The Importance of Natural Acidified Systems in the Study of Ocean Acidification: What Have We Learned?

Human activity is generating an excess of atmospheric CO2, resulting in what we know as ocean acidification, which produces changes in marine ecosystems. Until recently, most of the research in this area had been done under small-scale, laboratory conditions, using few variables, few species and few life cycle stages. These limitations raise questions about the reproducibility of the environment and about the importance of indirect effects and synergies in the final results of these experiments.

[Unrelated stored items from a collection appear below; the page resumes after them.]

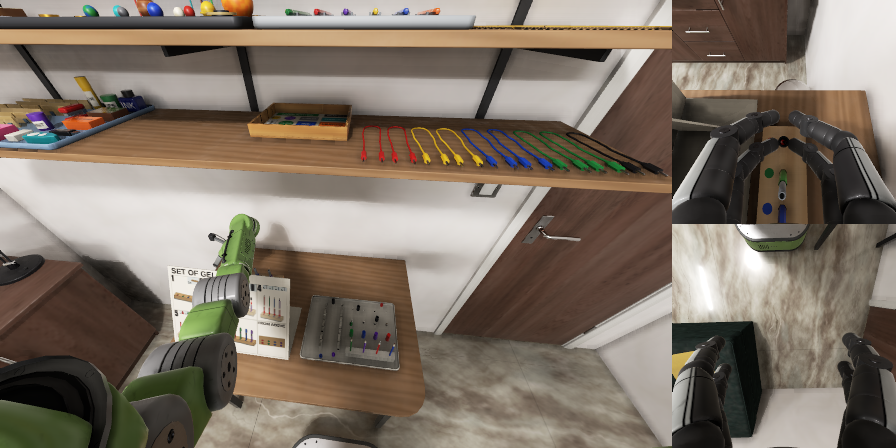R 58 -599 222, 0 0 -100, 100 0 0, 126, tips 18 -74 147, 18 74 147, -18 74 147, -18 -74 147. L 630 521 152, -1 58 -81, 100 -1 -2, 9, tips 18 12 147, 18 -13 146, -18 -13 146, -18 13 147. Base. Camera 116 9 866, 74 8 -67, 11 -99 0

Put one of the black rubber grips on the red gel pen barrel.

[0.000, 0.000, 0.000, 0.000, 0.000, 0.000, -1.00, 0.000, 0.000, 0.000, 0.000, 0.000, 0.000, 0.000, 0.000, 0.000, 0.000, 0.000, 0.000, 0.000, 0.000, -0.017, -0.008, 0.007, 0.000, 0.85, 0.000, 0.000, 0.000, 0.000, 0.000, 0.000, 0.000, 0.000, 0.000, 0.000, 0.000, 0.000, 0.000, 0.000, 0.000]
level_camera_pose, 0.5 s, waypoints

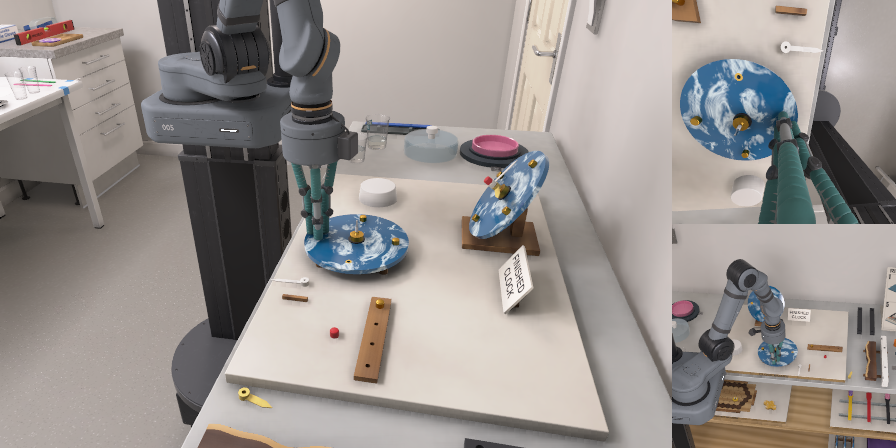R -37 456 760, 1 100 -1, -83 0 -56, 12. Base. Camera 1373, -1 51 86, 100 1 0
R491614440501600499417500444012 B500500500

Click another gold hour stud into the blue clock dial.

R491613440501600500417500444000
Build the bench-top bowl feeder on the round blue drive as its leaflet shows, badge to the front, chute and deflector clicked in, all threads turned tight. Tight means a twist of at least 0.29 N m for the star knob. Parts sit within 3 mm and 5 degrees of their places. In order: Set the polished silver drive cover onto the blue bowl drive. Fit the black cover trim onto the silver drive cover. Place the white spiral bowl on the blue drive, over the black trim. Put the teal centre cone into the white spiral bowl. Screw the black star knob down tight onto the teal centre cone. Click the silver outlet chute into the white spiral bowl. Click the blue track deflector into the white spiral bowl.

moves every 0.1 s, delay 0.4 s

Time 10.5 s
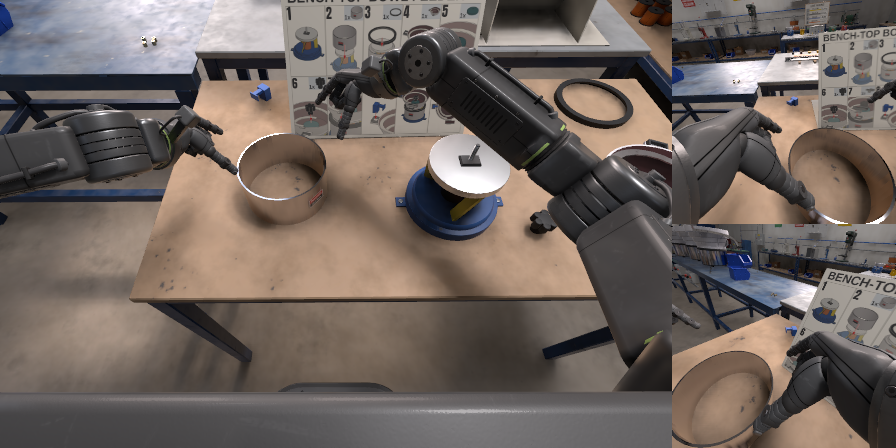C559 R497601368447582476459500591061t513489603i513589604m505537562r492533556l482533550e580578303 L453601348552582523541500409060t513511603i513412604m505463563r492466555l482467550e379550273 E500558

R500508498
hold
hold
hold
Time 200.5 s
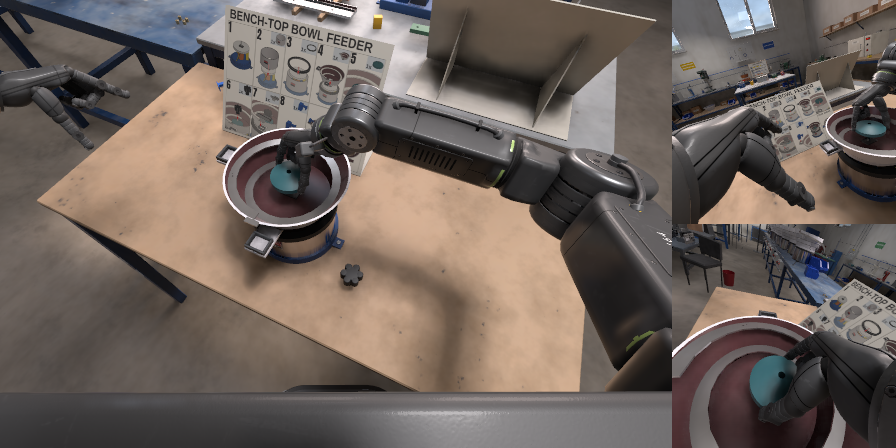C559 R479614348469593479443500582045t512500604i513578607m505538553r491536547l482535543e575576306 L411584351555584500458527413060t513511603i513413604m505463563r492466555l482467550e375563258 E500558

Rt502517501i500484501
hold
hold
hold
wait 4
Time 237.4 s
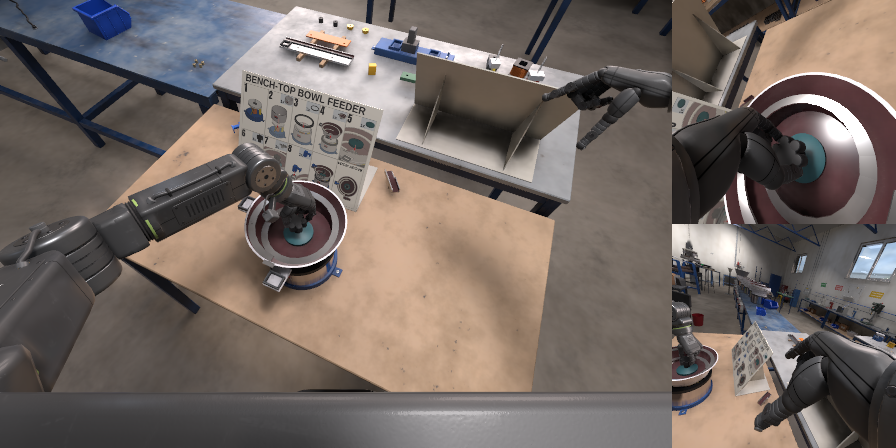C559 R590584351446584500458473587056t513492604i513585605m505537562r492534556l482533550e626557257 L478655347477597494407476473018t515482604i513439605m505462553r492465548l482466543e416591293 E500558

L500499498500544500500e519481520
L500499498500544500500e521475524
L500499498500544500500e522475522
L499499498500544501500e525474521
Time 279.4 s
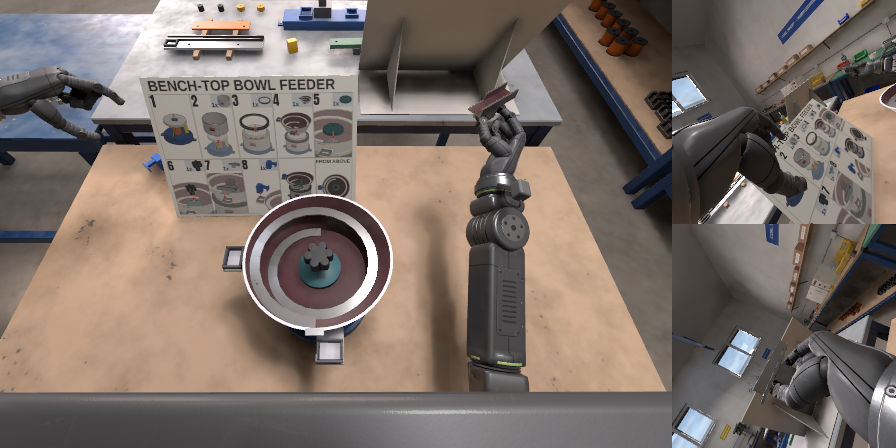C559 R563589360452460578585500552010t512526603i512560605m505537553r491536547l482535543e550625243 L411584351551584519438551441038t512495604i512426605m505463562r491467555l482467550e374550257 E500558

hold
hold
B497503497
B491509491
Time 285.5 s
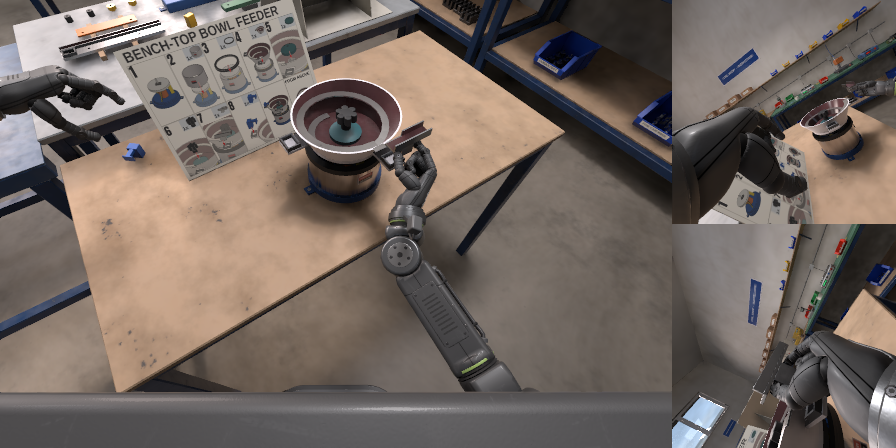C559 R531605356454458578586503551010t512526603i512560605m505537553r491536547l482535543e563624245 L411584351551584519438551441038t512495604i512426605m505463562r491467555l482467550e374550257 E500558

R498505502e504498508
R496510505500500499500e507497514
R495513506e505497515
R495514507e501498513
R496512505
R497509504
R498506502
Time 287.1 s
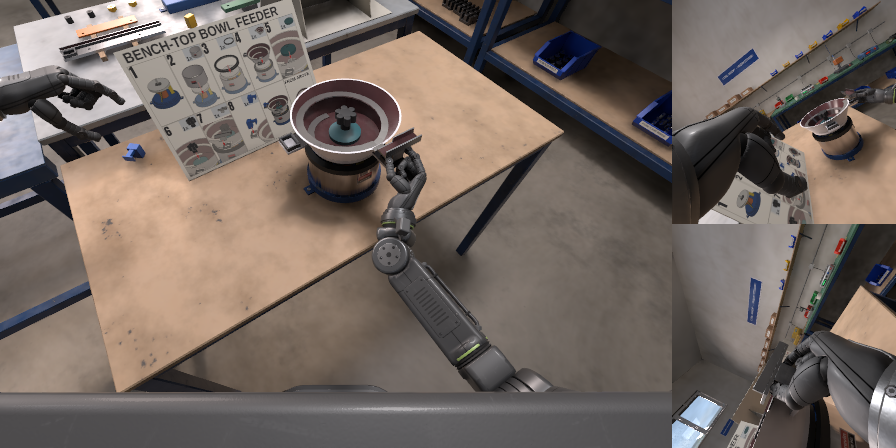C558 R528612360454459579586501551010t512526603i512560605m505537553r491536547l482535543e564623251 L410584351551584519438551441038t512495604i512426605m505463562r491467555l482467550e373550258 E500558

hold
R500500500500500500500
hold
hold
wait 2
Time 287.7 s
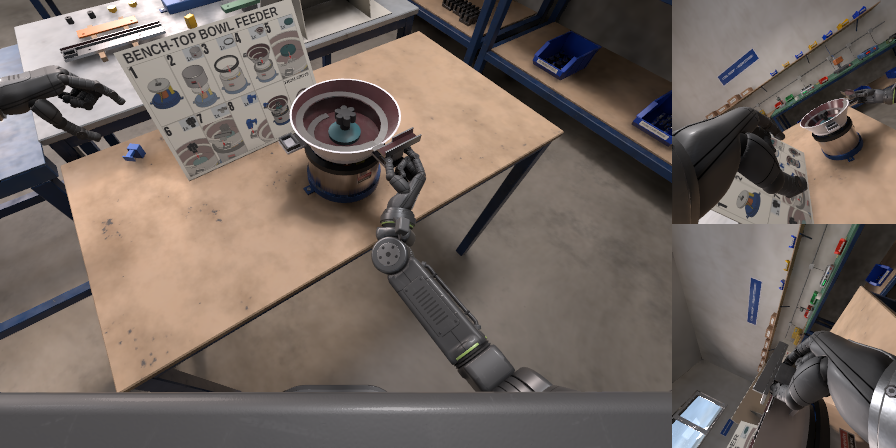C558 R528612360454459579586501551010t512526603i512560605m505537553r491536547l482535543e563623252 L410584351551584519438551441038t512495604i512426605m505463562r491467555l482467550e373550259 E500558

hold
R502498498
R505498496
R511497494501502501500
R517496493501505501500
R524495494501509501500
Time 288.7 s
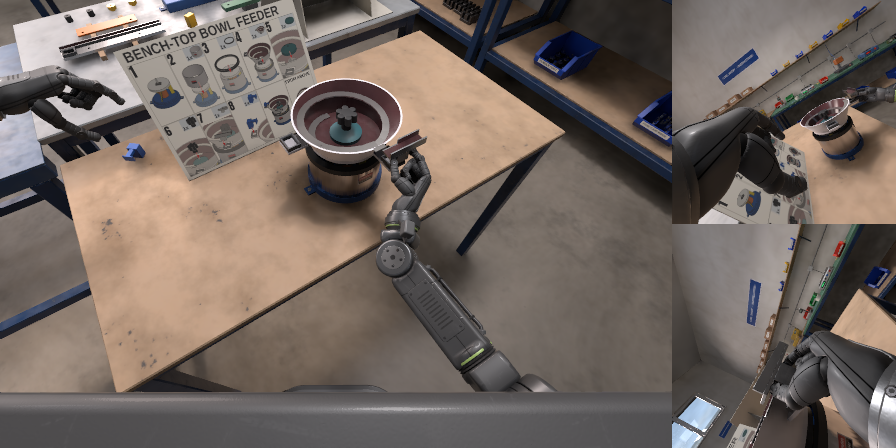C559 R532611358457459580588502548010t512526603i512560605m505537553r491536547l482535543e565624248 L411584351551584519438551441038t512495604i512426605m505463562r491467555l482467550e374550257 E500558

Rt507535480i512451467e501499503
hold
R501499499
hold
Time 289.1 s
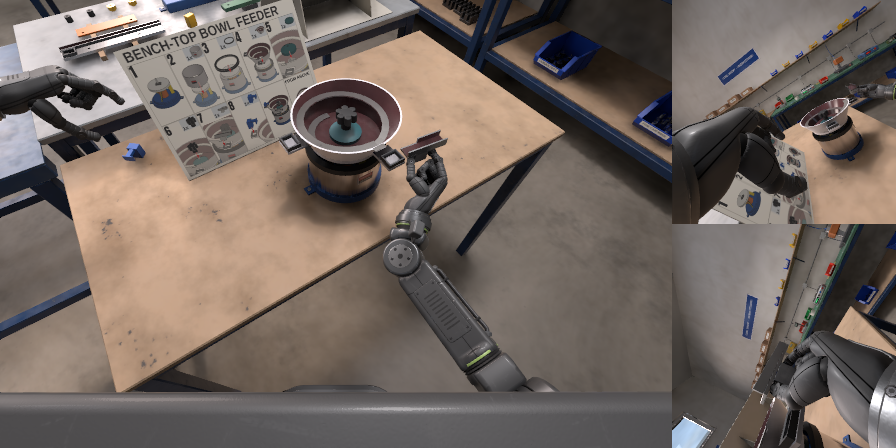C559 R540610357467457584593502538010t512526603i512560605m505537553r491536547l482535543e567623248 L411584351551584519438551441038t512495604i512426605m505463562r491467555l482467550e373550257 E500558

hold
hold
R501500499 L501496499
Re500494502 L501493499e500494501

One way to address these experimental problems is by conducting studies in situ, in natural areas where expected future pH conditions already occur, such as CO2 vent systems. In the present work, we compile and discuss the latest research carried out in these natural laboratories, with the objective to summarize their advantages and disadvantages for research to improve these investigations so they can better help us understand how the oceans of the future will change.